Always call .close() on generators that manage resources, or use them within context managers.

Generator Send and Throw

Generators support bidirectional communication through .send() and .throw():

def accumulator():
    total = 0
    while True:
        value = yield total
        if value is None:
            break
        total += value

acc = accumulator()
next(acc)          # Prime the generator → yields 0
acc.send(10)       # → yields 10
acc.send(20)       # → yields 30
acc.send(5)        # → yields 35

This turns generators into coroutines that can receive input at each suspension point — the foundation of asyncio before async/await syntax existed.

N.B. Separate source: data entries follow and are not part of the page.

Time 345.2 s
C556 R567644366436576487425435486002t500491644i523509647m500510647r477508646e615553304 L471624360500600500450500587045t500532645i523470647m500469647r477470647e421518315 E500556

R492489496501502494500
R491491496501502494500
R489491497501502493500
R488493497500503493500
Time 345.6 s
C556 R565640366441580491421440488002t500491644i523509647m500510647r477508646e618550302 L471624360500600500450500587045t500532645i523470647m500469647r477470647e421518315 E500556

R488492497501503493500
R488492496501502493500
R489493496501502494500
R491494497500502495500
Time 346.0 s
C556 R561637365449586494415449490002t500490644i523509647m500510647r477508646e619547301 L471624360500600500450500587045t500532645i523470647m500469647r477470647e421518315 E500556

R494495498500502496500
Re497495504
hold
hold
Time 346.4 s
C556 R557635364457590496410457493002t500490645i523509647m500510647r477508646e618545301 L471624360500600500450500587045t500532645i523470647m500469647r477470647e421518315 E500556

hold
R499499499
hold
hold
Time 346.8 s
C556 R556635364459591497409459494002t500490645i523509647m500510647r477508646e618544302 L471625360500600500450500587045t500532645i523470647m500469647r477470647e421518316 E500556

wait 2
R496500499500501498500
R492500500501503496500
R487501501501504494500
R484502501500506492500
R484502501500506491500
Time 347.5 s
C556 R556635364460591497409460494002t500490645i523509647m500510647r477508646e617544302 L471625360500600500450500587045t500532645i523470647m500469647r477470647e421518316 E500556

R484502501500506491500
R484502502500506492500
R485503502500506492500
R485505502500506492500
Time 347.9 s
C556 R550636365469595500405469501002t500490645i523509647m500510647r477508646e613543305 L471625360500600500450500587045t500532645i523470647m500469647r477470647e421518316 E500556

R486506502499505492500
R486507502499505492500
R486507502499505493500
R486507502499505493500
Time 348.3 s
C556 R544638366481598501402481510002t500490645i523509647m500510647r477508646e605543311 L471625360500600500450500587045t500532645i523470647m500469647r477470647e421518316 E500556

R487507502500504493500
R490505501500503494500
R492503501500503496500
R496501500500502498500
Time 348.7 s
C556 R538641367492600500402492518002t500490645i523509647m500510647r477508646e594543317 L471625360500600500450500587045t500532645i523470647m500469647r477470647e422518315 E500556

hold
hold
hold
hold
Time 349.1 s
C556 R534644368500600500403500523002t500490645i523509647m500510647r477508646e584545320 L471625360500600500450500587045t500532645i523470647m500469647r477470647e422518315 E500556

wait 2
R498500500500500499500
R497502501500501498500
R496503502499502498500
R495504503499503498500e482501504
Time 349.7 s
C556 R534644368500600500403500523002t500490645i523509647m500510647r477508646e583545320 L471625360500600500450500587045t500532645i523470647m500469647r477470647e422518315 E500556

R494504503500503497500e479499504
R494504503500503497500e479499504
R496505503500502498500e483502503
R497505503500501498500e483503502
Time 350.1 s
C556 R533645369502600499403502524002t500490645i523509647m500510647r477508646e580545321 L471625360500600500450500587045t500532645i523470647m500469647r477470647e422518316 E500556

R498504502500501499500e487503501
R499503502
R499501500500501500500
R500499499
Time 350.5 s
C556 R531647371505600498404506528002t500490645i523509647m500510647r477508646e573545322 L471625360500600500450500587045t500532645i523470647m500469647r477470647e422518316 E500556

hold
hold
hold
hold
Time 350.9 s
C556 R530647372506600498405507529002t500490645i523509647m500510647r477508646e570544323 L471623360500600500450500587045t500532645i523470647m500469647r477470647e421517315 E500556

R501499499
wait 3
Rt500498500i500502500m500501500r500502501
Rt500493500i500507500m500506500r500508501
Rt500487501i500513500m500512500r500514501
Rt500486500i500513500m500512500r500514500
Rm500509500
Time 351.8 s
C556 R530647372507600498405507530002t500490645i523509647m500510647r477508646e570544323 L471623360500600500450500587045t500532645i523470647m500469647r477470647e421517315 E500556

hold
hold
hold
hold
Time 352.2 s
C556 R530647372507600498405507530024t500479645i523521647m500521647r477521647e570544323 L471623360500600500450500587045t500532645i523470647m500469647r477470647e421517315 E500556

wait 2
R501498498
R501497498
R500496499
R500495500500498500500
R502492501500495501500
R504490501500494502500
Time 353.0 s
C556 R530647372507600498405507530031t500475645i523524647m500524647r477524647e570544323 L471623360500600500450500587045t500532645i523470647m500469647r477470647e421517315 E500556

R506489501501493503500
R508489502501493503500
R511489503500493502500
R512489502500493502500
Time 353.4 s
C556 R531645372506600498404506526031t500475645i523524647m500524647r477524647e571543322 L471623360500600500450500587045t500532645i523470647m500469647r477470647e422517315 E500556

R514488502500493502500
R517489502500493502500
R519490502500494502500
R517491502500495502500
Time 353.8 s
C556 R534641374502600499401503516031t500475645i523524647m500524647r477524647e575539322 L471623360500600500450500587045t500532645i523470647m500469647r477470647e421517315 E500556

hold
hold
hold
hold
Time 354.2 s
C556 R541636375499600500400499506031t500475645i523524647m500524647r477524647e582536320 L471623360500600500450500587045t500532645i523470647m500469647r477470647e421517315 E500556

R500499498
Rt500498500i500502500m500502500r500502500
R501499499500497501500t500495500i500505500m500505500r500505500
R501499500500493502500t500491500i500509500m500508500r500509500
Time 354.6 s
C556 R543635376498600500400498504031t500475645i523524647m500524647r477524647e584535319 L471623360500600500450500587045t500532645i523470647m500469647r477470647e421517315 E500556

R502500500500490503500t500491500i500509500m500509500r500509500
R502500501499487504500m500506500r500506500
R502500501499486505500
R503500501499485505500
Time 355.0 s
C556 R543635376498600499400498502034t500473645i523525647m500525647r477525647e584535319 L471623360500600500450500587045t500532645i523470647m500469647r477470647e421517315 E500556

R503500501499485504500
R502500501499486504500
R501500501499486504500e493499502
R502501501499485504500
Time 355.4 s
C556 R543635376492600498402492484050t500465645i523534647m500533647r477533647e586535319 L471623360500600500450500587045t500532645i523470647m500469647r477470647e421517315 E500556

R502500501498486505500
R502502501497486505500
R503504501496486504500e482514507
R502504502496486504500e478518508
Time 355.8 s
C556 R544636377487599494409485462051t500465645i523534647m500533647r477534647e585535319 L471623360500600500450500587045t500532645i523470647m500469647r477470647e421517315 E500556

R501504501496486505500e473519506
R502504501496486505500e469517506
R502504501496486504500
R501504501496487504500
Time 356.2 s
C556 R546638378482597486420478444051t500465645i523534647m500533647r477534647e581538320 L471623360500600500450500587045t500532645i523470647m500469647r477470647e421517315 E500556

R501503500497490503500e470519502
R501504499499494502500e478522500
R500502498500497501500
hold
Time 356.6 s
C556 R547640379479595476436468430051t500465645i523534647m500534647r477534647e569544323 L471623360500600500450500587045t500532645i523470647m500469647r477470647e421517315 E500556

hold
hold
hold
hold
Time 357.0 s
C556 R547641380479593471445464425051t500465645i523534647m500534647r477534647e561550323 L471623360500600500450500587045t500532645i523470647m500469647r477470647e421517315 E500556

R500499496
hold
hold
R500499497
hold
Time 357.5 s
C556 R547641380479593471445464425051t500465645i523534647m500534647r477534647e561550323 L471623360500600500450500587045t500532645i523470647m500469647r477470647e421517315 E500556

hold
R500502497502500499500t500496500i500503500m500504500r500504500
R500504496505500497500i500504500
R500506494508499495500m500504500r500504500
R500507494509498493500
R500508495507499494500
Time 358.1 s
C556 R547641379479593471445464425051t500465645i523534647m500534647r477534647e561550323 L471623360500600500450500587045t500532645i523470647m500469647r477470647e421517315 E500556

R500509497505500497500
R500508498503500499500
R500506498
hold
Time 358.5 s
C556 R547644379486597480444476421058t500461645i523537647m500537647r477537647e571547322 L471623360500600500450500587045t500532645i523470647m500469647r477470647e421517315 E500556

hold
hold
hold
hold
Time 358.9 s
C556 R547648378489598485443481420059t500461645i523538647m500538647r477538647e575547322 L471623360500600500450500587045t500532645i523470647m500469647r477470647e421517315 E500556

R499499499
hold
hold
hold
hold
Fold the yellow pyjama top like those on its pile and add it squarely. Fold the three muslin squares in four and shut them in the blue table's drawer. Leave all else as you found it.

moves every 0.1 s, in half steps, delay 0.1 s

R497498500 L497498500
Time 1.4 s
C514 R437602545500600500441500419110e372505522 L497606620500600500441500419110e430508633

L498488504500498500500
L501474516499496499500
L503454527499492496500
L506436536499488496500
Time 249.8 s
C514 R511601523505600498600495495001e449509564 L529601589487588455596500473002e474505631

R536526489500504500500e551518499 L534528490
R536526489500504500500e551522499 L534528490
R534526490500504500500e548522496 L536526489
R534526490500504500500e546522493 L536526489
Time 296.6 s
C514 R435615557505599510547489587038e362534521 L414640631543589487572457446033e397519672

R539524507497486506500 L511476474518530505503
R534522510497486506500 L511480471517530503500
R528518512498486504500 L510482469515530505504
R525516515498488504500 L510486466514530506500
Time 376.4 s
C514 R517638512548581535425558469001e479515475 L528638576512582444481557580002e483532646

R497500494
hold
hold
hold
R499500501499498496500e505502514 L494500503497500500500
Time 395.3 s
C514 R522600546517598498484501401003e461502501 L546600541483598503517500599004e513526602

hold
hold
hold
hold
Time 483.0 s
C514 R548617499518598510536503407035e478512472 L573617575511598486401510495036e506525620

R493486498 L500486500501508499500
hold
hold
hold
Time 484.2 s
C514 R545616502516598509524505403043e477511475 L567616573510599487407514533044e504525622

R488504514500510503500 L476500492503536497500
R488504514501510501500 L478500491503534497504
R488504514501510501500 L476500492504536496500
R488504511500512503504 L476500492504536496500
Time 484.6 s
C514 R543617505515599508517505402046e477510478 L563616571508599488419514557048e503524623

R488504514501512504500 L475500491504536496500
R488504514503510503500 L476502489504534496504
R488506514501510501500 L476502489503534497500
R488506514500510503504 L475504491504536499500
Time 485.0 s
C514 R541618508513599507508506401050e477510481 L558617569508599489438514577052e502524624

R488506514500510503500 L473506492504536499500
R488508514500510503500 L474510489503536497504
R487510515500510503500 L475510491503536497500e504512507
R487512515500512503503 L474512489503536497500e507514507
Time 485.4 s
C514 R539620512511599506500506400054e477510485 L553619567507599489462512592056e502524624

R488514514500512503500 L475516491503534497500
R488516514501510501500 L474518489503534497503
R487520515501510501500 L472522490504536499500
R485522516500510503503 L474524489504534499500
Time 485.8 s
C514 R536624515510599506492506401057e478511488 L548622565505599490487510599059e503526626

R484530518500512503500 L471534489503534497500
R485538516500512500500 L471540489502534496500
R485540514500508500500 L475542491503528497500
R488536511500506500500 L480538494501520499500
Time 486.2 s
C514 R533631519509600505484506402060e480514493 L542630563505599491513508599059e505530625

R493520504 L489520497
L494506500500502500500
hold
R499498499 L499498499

Building a Lazy Evaluation Framework

For complex deferred computation, you can build a Lazy wrapper that delays any computation:

import threading

class Lazy:
    """Thread-safe lazy evaluation wrapper."""
    _SENTINEL = object()

    def __init__(self, func, *args, **kwargs):
        self._func = func
        self._args = args
        self._kwargs = kwargs
        self._result = self._SENTINEL
        self._lock = threading.Lock()
        self._exception = None

    @property
    def value(self):
        if self._result is self._SENTINEL:
            with self._lock:
                if self._result is self._SENTINEL:
                    try:
                        self._result = self._func(
                            *self._args, **self._kwargs
                        )
                    except Exception as e:
                        self._exception = e
                        raise
        if self._exception:
            raise self._exception
        return self._result

    def is_evaluated(self):
        return self._result is not self._SENTINEL

# Usage
config = Lazy(load_config_from_remote, "https://config.example.com")
# No HTTP call yet

if needs_config:
    print(config.value)  # HTTP call happens now, result cached
    print(config.value)  # Returns cached result instantly

This double-checked locking pattern ensures thread safety while avoiding lock acquisition on subsequent accesses.

Lazy Module Loading

Python 3.12+ supports lazy imports through importlib:

import importlib
import importlib.util

def lazy_import(name):
    """Import a module lazily — actual loading deferred until attribute access."""
    spec = importlib.util.find_spec(name)
    loader = importlib.util.LazyLoader(spec.loader)
    spec.loader = loader
    module = importlib.util.module_from_spec(spec)
    spec.loader.exec_module(module)
    return module

# numpy isn't actually loaded until you access an attribute
np = lazy_import("numpy")
type(np)  # <class 'module'> — but numpy code hasn't executed yet
np.array([1, 2, 3])  # NOW numpy fully loads

Instagram’s Python server uses lazy imports extensively. They reported a 60% reduction in startup time by deferring imports of modules that aren’t needed on every request path.

PEP 690: Lazy Imports

PEP 690 proposes a -L flag to make all imports lazy by default. While not yet accepted into CPython, the concept is used in Meta’s internal Python runtime (Cinder) and has demonstrated significant improvements:

  • Server startup time reduced from 12s to 4s at Instagram scale
  • Memory usage reduced by 40% for CLI tools that import large frameworks but only use a subset

Deferred Descriptor Chains

Descriptors enable per-attribute deferred computation with fine-grained control:

class LazyDescriptor:
    def __init__(self, func):
        self.func = func
        self.attr_name = f"_lazy_{func.__name__}"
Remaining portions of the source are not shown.